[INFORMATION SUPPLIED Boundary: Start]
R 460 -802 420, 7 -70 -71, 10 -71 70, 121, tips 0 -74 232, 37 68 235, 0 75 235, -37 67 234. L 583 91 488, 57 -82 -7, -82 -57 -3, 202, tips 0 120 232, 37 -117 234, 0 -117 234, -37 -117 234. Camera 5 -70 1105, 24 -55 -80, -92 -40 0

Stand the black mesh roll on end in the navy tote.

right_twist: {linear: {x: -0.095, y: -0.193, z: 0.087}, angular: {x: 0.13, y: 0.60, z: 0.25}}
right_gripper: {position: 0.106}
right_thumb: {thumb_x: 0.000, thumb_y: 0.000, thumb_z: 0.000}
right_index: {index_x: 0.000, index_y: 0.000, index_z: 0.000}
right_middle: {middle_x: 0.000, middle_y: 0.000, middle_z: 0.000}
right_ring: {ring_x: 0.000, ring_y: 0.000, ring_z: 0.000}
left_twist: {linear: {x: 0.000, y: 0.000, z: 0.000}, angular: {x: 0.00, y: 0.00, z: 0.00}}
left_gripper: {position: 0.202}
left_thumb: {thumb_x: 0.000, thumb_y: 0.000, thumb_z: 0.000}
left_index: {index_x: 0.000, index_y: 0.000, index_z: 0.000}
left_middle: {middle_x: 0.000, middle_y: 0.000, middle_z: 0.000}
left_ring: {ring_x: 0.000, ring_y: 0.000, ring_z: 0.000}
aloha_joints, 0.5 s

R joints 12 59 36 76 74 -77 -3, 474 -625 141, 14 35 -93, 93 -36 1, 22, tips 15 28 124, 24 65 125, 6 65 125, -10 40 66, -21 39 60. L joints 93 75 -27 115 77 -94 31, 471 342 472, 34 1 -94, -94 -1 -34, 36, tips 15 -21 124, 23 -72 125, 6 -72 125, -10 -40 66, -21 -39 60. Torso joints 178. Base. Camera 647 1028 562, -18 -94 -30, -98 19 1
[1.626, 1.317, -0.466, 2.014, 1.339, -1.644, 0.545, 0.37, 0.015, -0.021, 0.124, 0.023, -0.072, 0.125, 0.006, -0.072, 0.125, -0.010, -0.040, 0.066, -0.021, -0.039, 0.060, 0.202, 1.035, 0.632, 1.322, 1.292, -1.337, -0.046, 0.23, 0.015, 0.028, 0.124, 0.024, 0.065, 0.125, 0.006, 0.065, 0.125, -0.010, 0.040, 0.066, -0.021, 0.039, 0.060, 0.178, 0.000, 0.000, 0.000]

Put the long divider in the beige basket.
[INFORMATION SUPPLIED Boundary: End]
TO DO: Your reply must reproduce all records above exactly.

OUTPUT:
R 460 -802 420, 7 -70 -71, 10 -71 70, 121, tips 0 -74 232, 37 68 235, 0 75 235, -37 67 234. L 583 91 488, 57 -82 -7, -82 -57 -3, 202, tips 0 120 232, 37 -117 234, 0 -117 234, -37 -117 234. Camera 5 -70 1105, 24 -55 -80, -92 -40 0

Stand the black mesh roll on end in the navy tote.

right_twist: {linear: {x: -0.095, y: -0.193, z: 0.087}, angular: {x: 0.13, y: 0.60, z: 0.25}}
right_gripper: {position: 0.106}
right_thumb: {thumb_x: 0.000, thumb_y: 0.000, thumb_z: 0.000}
right_index: {index_x: 0.000, index_y: 0.000, index_z: 0.000}
right_middle: {middle_x: 0.000, middle_y: 0.000, middle_z: 0.000}
right_ring: {ring_x: 0.000, ring_y: 0.000, ring_z: 0.000}
left_twist: {linear: {x: 0.000, y: 0.000, z: 0.000}, angular: {x: 0.00, y: 0.00, z: 0.00}}
left_gripper: {position: 0.202}
left_thumb: {thumb_x: 0.000, thumb_y: 0.000, thumb_z: 0.000}
left_index: {index_x: 0.000, index_y: 0.000, index_z: 0.000}
left_middle: {middle_x: 0.000, middle_y: 0.000, middle_z: 0.000}
left_ring: {ring_x: 0.000, ring_y: 0.000, ring_z: 0.000}
aloha_joints, 0.5 s

R joints 12 59 36 76 74 -77 -3, 474 -625 141, 14 35 -93, 93 -36 1, 22, tips 15 28 124, 24 65 125, 6 65 125, -10 40 66, -21 39 60. L joints 93 75 -27 115 77 -94 31, 471 342 472, 34 1 -94, -94 -1 -34, 36, tips 15 -21 124, 23 -72 125, 6 -72 125, -10 -40 66, -21 -39 60. Torso joints 178. Base. Camera 647 1028 562, -18 -94 -30, -98 19 1
[1.626, 1.317, -0.466, 2.014, 1.339, -1.644, 0.545, 0.37, 0.015, -0.021, 0.124, 0.023, -0.072, 0.125, 0.006, -0.072, 0.125, -0.010, -0.040, 0.066, -0.021, -0.039, 0.060, 0.202, 1.035, 0.632, 1.322, 1.292, -1.337, -0.046, 0.23, 0.015, 0.028, 0.124, 0.024, 0.065, 0.125, 0.006, 0.065, 0.125, -0.010, 0.040, 0.066, -0.021, 0.039, 0.060, 0.178, 0.000, 0.000, 0.000]

Put the long divider in the beige basket.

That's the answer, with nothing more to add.